Teknik-teknik pemberantasan korupsi tampaknya perlu segera diubah total. Model yang selama ini dipakai terbukti sudah tidak cespleng. Koruptor lama tak kunjung kapok, koruptor baru pun terus bermunculan seperti jamur di musim hujan. Tak mengherankan bila cap bahwa Indonesia adalah surga koruptor masih melekat.
Dalam laporan Transparency International, indeks persepsi korupsi (corruption perception index/CPI) terbaru secara jelas menunjukkan hal itu. Dua tahun berturut-turut, skor indeks persepsi korupsi untuk Indonesia adalah 32. Sudah banyak pembobol duit negara yang dijebloskan ke penjara, tapi maksiat korupsi jalan terus.
Baca Juga:
Secara peringkat, indeks persepsi korupsi di Indonesia memang mengalami kenaikan tipis. Di antara 177 negara yang disurvei, peringkat Indonesia ada pada urutan ke-114. Tahun lalu ada pada peringkat ke-188. Namun kenaikan peringkat ini tidak bisa disebut sebagai prestasi. Bila dibandingkan dengan negara lain, program pemberantasan korupsi Indonesia masih kedodoran dan jauh tertinggal. Di lingkup Asia Tenggara saja, kita kalah oleh Singapura, Malaysia, Brunei, Filipina, dan Thailand. Menempati angka 32, posisi Indonesia sama dengan Mesir, sedikit lebih baik daripada Albania (31), Nepal (31), dan Vietnam (31).
Yang memprihatinkan lagi, rupanya para pejabat kita apatis terhadap laporan seperti indeks korupsi. Meski skor jeblok, tak ada rasa bersalah, apalagi berupaya memperbaikinya. Sungguh berbeda sikap pemerintah Indonesia dengan Australia. Meski Negeri Kanguru itu tetap berada pada urutan 10 besar sebagai negara yang bersih dari korupsi, pemerintah Australia meratapi karena skornya turun empat poin dibanding tahun lalu.
Di Indonesia, program antirasuah sepertinya hanya serius dijalankan oleh satu institusi saja, yakni Komisi Pemberantasan Korupsi. Lembaga negara terkesan setengah hati menjalankannya. Banyak pejabat negara yang bersekongkol dengan petinggi partai atau anggota Dewan Perwakilan Rakyat untuk mengegolkan sebuah anggaran. Tak sedikit pula instansi tertentu menjadi sapi perahan para petinggi partai.
Sistem pemilihan calon legislator dan kepala daerah yang menguras banyak uang juga memperparah infeksi korupsi di negeri ini. Saat ini sudah ada 311 kepala daerah yang terseret masuk pusaran korupsi, baik sebagai tersangka maupun terpidana. Untuk terpilih menjadi kepala daerah, contohnya, mereka butuh dana belasan sampai puluhan miliar rupiah. Padahal gaji resmi bupati di beberapa daerah cuma Rp 6,2 juta per bulan. Bila ditambah tunjangan lain-lain, bisa menjadi sekitar Rp 60 juta sebulan. Jika dia menjabat selama lima tahun, pendapatannya hanya Rp 3,6 miliar. Bagaimana gaji sebesar itu bisa menutup biaya kampanye yang belasan miliar bila tak korupsi?

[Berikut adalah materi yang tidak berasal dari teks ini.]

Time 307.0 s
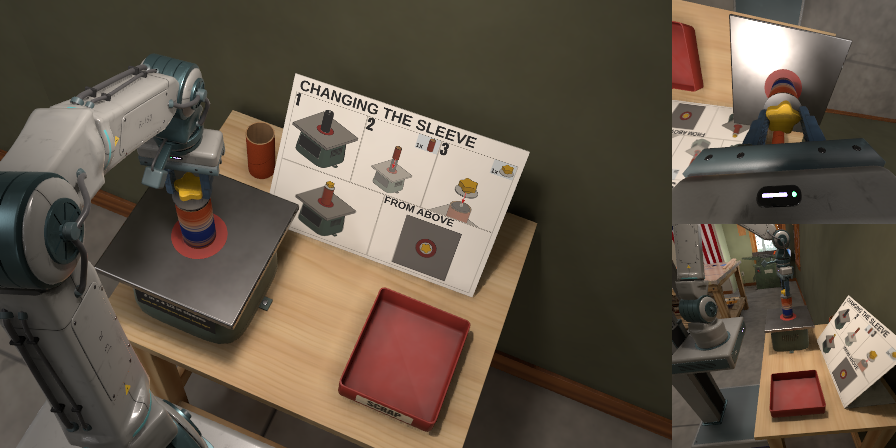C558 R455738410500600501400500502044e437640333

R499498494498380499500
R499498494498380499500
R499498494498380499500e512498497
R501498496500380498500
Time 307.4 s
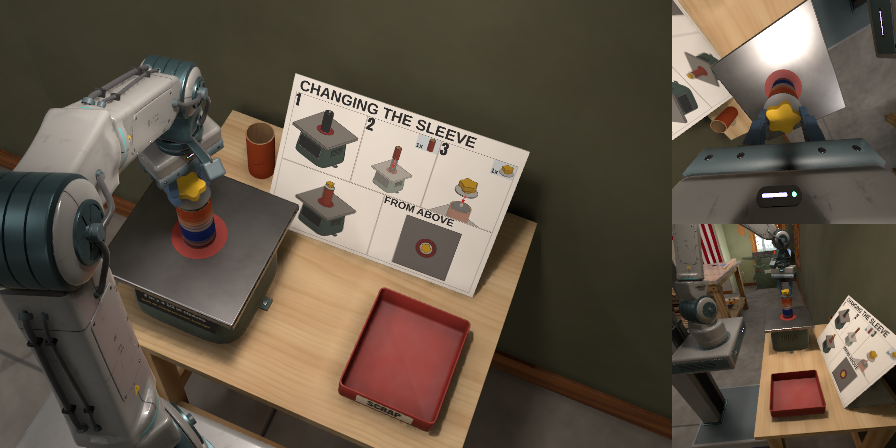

Harus ada komitmen untuk memutus mata rantai korupsi di kalangan politikus. Usulan mengubah sistem pemilihan langsung atau negara menanggung biaya kampanye lewat televisi atau radio patut dikaji. Sebab, jika hal itu terus dibiarkan, praktek korupsi akan terus beranak-pinak. Koruptor-koruptor muda akan bermunculan dan merontokkan negeri ini.